Amicus Briefs where the court decided our way:
- Arizona Christian School Tuition Organization v. Winn (2011) In a case involving the constitutionality of tax credits for private contributions to private schools, the Becket Fund’s amicus brief argued that state taxpayers lacked standing the bring a lawsuit under the Establishment Clause. The Supreme Court agreed, dismissing the case for lack of standing.
- Salazar v. Buono (2009) In a case involving the constitutionality of a cross memorial in the Mojave Desert, the Becket Fund’s amicus brief argued that the court of appeals should be reversed, because the plaintiff lacked standing and that the cross did not violate the Establishment Clause. The Supreme Court agreed, with two Justices agreeing that the plaintiff lacked standing, and three Justices agreeing that the court of appeals misapplied the Establishment Clause.
- Cutter v. Wilkinson (2005) The Becket Fund’s amicus brief defended against an Establishment Clause challenge to the Religious Land Use and Institutionalized Persons Act’s provision that increases protection for prisoners’ religious rights. The Supreme Court agreed that the provision was constitutional.
- Gonzales v. O Centro Espirita (2005) In a case challenging the federal government’s restrictions on a controlled substance— hoasca tea—used in the ceremonies of a religious group, the Becket Fund’s amicus brief defended the constitutionality of the federal Religious Freedom Restoration Act that provides accommodations for religious organizations. The Supreme Court held that the government had not shown under RFRA’s standard a sufficiently compelling governmental interest to ban the substance for religious use by this group.
- Van Orden v. Perry (2005) In an Establishment Clause challenge to a Ten Commandments display on the Texas State Capitol grounds, the Becket Fund’s amicus brief argued that such displays are constitutionally protected. The Supreme Court ruled our way.
- Elk Grove Unified School District v. Newdow (2003) In a case involving the constitutionality of the words “under God” in the Pledge of Allegiance, the Becket Fund’s amicus brief argued that the words “under God” were permissible cause they reflect our nation’s founding principle that freedom is grounded in an authority higher than the state. Three Justices agreed that the Pledge was constitutional; the other Justices agreed that the case should be dismissed because the plaintiff lacked standing.
- Good News Club v. Milford Central School (2001) The Becket Fund’s amicus brief defended the right of a Christian children’s club to use public school facilities that were available to non-religious groups. The Supreme Court agreed. It upheld the club’s free speech right and found no Establishment Clause justification for curbing its religious speech.

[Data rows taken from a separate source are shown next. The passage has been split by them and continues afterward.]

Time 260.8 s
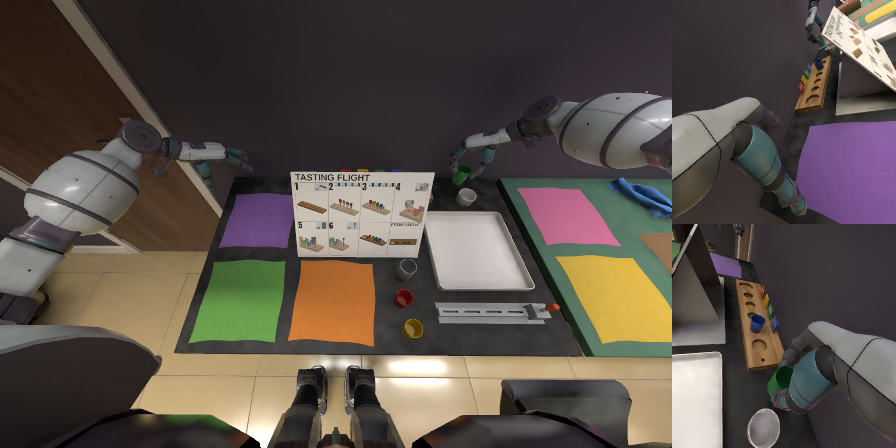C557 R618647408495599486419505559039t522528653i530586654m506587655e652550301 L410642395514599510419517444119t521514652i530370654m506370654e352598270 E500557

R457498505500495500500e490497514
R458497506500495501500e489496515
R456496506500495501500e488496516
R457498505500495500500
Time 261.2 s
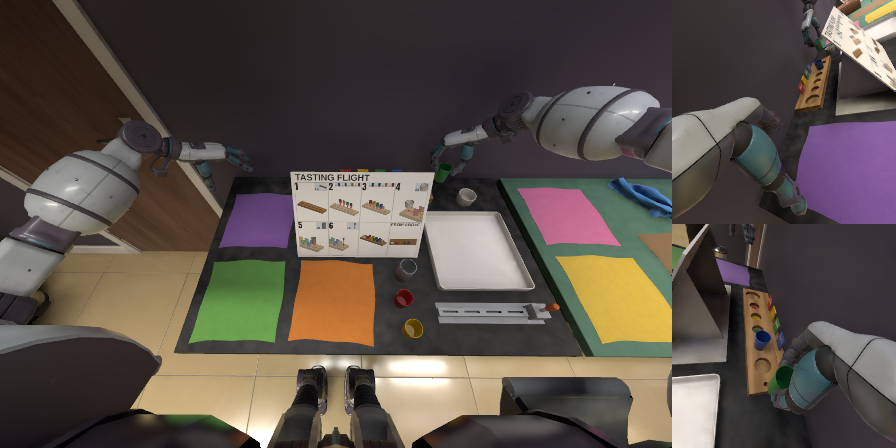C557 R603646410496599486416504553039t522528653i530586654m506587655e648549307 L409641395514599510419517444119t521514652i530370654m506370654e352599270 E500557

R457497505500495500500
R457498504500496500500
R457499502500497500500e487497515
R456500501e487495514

- Zelman v. Simmons-Harris (2001) Does Ohio’s school voucher program violate the Establishment Clause? The Becket Fund, and the Supreme Court, said “No.”

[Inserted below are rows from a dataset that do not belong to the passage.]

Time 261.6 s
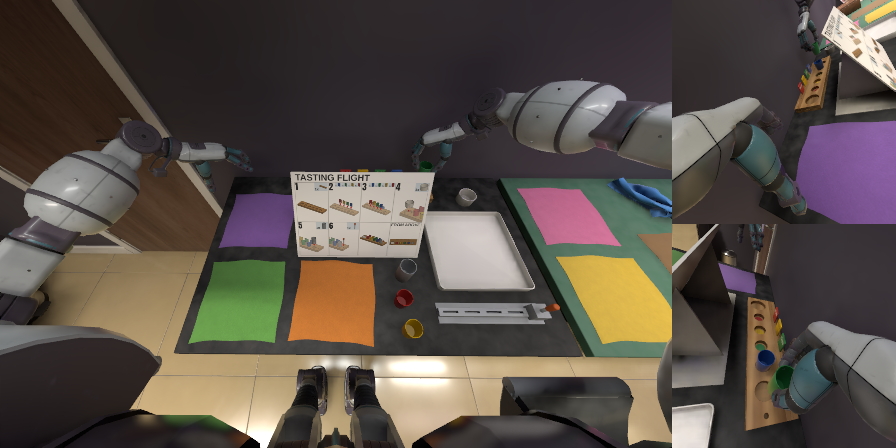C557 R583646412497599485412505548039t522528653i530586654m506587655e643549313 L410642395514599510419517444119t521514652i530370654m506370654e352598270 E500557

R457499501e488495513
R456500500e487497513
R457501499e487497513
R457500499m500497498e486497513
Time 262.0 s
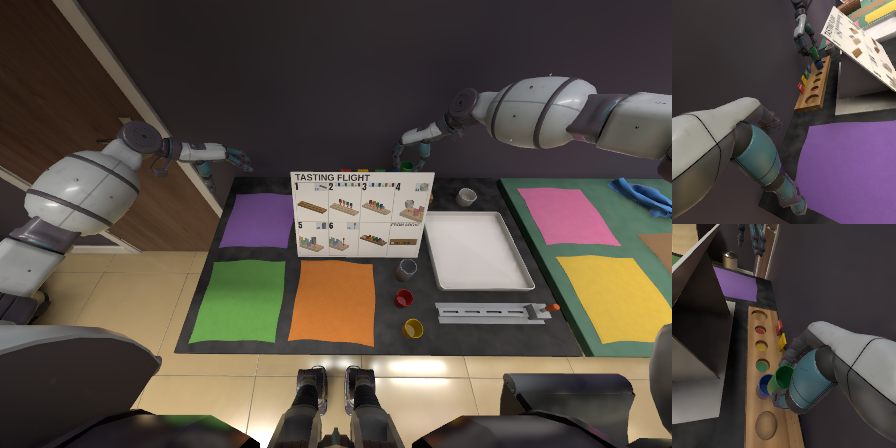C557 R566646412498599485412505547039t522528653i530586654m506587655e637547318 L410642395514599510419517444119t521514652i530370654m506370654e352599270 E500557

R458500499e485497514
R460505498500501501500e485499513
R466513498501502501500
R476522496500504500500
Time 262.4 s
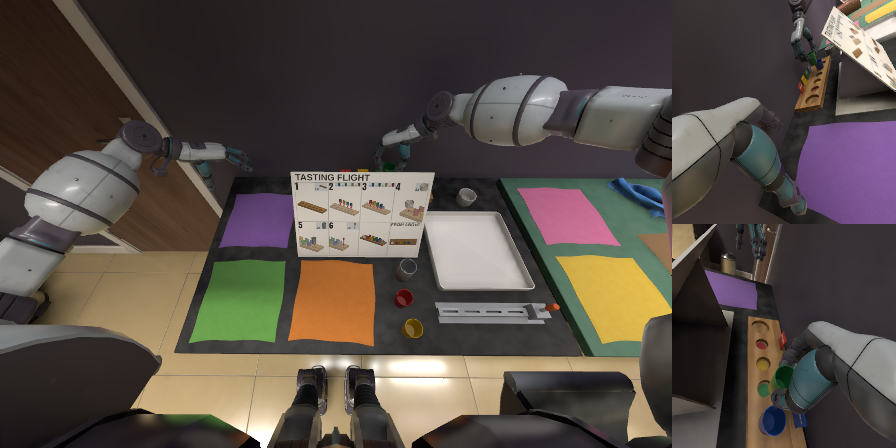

- Boy Scouts of America v. Dale (2000) In a case where the New Jersey Supreme Court had held that a state public accommodations law required the Boy Scouts to readmit a homosexual leader, the Becket Fund’s brief urged the U.S. Supreme Court to protect the First Amendment right of expressive association concerning religious institutions. The Supreme Court did just that, ruling that applying the public accommodation law violated the Boy Scout’s First Amendment right of expressive association.
- Agostini v. Felton (1997) The Becket Fund’s amicus brief urged reversal of a 1985 ruling that prevented disadvantaged children in parochial schools (in contrast to those in public schools) from receiving federal education funds for supplemental instruction by public school teachers. The Supreme Court ruled our way and overturned the 1985 ruling deciding that allowing public school teachers to instruct on secular subjects at private religious schools did not violate the Establishment Clause.